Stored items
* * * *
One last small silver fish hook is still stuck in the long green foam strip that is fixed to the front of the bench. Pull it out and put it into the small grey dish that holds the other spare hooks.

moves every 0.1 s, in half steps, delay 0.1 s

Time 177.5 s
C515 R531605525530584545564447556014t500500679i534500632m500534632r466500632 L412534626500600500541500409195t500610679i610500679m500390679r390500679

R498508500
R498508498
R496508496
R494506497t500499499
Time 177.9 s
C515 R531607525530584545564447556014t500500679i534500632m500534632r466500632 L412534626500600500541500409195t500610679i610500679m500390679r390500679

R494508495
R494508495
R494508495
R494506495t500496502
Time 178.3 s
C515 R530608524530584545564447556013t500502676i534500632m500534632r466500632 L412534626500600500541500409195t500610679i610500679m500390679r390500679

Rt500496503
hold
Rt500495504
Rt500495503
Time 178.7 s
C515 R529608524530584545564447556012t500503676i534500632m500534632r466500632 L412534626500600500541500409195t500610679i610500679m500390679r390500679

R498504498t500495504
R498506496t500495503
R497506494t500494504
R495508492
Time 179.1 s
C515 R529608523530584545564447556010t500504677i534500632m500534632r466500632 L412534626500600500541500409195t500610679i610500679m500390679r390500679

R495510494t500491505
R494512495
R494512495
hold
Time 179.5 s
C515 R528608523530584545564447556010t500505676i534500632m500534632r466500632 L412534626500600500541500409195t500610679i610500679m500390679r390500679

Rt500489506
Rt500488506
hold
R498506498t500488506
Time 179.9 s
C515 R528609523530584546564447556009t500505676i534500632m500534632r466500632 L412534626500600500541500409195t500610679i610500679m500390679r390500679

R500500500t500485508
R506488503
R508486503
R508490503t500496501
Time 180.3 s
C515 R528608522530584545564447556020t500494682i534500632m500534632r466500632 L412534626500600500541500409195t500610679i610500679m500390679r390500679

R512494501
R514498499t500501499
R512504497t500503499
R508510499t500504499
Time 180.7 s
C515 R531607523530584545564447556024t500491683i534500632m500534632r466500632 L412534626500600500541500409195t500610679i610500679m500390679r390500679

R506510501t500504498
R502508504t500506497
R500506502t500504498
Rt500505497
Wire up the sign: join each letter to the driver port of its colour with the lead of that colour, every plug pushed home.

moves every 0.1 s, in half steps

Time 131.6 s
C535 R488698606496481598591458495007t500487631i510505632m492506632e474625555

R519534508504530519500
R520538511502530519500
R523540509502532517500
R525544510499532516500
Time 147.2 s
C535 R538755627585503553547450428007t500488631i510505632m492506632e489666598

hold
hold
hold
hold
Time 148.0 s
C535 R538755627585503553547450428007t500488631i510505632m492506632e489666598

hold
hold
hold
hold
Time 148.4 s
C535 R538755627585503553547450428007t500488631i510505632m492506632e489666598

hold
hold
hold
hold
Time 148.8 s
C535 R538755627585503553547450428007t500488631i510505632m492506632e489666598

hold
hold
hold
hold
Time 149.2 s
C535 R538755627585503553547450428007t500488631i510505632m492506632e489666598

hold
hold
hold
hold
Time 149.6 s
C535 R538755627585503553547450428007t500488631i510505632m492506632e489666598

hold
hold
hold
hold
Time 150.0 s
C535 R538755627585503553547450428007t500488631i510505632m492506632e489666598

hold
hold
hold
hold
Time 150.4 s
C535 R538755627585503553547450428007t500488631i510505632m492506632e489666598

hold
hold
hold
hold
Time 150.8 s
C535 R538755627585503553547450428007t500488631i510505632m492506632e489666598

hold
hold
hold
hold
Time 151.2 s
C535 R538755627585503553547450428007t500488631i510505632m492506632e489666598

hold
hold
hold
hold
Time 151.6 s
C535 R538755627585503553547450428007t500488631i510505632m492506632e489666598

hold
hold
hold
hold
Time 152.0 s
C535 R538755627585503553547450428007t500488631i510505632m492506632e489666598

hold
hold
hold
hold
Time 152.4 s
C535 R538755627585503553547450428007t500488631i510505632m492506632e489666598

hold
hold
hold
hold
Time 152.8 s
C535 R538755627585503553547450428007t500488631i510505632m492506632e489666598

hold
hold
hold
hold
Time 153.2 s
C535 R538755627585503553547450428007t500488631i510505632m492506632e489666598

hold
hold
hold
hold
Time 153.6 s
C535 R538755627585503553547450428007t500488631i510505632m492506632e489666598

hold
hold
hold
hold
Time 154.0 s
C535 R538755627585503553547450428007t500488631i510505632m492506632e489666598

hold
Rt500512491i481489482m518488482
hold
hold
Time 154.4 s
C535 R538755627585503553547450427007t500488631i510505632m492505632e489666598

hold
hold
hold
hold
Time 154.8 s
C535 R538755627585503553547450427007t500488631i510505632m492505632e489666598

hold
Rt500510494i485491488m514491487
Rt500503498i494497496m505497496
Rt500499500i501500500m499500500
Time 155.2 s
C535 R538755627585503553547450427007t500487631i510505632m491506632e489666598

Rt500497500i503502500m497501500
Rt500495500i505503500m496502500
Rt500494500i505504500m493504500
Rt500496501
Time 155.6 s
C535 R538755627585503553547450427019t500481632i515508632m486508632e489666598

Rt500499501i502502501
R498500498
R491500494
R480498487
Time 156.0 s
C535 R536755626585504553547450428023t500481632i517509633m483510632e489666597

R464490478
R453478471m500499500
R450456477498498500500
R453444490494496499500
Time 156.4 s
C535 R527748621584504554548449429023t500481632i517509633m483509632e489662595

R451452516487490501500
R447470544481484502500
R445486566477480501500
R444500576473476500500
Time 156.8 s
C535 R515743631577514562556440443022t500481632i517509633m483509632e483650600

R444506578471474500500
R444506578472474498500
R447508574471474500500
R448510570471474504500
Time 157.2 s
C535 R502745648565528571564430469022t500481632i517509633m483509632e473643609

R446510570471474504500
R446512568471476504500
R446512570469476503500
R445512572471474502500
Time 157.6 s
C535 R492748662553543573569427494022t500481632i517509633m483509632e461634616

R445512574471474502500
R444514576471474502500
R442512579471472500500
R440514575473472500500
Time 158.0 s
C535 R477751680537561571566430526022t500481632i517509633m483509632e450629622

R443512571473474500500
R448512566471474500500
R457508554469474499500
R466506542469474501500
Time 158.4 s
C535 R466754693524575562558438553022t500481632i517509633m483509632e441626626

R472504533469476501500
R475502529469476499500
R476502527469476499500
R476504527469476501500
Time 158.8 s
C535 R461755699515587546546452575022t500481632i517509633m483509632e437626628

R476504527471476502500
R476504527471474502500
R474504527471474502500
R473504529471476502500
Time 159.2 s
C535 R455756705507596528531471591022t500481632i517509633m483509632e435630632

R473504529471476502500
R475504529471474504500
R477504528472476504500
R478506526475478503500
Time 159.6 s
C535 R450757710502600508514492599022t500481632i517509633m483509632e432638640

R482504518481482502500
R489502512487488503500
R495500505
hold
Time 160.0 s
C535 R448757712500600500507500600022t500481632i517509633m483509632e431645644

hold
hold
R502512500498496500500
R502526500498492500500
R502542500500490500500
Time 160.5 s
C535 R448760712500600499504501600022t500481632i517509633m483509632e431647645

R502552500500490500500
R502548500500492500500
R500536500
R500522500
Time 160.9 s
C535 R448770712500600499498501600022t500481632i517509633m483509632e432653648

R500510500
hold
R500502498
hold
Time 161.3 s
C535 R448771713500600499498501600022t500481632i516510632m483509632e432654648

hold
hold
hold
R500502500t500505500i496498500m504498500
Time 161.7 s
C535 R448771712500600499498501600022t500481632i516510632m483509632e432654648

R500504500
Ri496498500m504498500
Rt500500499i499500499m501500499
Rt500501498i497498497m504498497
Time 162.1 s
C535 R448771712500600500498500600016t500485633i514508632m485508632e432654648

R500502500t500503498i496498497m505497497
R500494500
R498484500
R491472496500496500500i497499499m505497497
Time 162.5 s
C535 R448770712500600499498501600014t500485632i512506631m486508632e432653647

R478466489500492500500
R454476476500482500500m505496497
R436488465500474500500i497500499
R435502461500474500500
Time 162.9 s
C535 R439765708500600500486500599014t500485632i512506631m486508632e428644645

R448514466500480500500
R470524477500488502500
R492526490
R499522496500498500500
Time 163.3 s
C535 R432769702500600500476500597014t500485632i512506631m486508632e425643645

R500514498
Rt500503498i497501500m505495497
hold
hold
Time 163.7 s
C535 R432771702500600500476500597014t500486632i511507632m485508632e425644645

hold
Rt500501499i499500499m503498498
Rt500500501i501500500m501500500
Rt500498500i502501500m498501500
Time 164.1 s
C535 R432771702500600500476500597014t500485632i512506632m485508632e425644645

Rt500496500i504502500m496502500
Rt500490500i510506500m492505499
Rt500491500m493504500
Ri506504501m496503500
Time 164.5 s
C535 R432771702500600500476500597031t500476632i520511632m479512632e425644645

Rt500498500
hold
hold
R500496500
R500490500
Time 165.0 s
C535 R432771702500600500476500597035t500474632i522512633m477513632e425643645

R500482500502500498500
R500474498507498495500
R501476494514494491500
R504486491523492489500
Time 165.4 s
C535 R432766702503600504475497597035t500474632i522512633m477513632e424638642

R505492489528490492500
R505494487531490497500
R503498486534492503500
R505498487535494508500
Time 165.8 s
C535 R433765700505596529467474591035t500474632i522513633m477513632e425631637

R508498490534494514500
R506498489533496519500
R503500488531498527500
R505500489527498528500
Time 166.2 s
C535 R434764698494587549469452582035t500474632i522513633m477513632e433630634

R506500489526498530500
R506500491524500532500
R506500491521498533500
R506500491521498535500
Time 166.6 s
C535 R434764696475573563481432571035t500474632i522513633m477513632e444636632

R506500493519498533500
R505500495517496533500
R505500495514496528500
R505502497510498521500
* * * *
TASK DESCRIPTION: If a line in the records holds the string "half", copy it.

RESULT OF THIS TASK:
moves every 0.1 s, in half steps, delay 0.1 s
moves every 0.1 s, in half steps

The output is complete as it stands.